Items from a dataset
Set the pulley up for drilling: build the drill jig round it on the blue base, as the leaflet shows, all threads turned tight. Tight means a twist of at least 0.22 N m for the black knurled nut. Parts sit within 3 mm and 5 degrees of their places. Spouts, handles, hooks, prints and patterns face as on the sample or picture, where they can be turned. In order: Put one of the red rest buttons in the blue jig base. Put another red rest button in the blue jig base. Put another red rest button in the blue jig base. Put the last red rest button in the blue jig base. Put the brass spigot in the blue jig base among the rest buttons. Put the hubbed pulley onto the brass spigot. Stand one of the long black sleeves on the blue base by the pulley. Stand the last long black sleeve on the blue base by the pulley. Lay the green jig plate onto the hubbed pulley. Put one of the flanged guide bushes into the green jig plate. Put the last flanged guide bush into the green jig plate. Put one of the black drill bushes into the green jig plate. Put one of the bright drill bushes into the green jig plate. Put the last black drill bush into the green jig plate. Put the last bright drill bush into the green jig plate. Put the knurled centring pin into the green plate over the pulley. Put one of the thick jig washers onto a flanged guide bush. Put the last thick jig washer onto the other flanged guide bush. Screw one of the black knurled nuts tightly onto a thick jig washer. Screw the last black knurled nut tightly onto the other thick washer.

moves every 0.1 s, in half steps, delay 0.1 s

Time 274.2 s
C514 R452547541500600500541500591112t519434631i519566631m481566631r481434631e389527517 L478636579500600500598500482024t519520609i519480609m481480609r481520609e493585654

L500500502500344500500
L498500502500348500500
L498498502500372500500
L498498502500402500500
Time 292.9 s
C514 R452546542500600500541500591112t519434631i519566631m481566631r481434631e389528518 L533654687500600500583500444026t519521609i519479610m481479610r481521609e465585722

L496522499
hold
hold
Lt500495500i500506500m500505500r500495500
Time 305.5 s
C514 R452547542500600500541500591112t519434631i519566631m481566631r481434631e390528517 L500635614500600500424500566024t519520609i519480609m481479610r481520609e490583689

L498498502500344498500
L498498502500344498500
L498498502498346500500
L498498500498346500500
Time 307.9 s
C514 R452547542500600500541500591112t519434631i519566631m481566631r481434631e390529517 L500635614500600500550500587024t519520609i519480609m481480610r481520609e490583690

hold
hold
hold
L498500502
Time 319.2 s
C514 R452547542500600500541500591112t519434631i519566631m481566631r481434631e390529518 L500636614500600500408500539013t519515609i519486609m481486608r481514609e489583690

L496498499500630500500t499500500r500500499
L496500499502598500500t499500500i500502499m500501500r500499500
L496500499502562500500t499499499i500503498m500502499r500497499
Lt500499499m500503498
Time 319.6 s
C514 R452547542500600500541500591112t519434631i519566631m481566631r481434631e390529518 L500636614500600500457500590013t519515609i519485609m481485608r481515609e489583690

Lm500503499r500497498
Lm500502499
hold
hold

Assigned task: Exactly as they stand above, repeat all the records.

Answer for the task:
Set the pulley up for drilling: build the drill jig round it on the blue base, as the leaflet shows, all threads turned tight. Tight means a twist of at least 0.22 N m for the black knurled nut. Parts sit within 3 mm and 5 degrees of their places. Spouts, handles, hooks, prints and patterns face as on the sample or picture, where they can be turned. In order: Put one of the red rest buttons in the blue jig base. Put another red rest button in the blue jig base. Put another red rest button in the blue jig base. Put the last red rest button in the blue jig base. Put the brass spigot in the blue jig base among the rest buttons. Put the hubbed pulley onto the brass spigot. Stand one of the long black sleeves on the blue base by the pulley. Stand the last long black sleeve on the blue base by the pulley. Lay the green jig plate onto the hubbed pulley. Put one of the flanged guide bushes into the green jig plate. Put the last flanged guide bush into the green jig plate. Put one of the black drill bushes into the green jig plate. Put one of the bright drill bushes into the green jig plate. Put the last black drill bush into the green jig plate. Put the last bright drill bush into the green jig plate. Put the knurled centring pin into the green plate over the pulley. Put one of the thick jig washers onto a flanged guide bush. Put the last thick jig washer onto the other flanged guide bush. Screw one of the black knurled nuts tightly onto a thick jig washer. Screw the last black knurled nut tightly onto the other thick washer.

moves every 0.1 s, in half steps, delay 0.1 s

Time 274.2 s
C514 R452547541500600500541500591112t519434631i519566631m481566631r481434631e389527517 L478636579500600500598500482024t519520609i519480609m481480609r481520609e493585654

L500500502500344500500
L498500502500348500500
L498498502500372500500
L498498502500402500500
Time 292.9 s
C514 R452546542500600500541500591112t519434631i519566631m481566631r481434631e389528518 L533654687500600500583500444026t519521609i519479610m481479610r481521609e465585722

L496522499
hold
hold
Lt500495500i500506500m500505500r500495500
Time 305.5 s
C514 R452547542500600500541500591112t519434631i519566631m481566631r481434631e390528517 L500635614500600500424500566024t519520609i519480609m481479610r481520609e490583689

L498498502500344498500
L498498502500344498500
L498498502498346500500
L498498500498346500500
Time 307.9 s
C514 R452547542500600500541500591112t519434631i519566631m481566631r481434631e390529517 L500635614500600500550500587024t519520609i519480609m481480610r481520609e490583690

hold
hold
hold
L498500502
Time 319.2 s
C514 R452547542500600500541500591112t519434631i519566631m481566631r481434631e390529518 L500636614500600500408500539013t519515609i519486609m481486608r481514609e489583690

L496498499500630500500t499500500r500500499
L496500499502598500500t499500500i500502499m500501500r500499500
L496500499502562500500t499499499i500503498m500502499r500497499
Lt500499499m500503498
Time 319.6 s
C514 R452547542500600500541500591112t519434631i519566631m481566631r481434631e390529518 L500636614500600500457500590013t519515609i519485609m481485608r481515609e489583690

Lm500503499r500497498
Lm500502499
hold
hold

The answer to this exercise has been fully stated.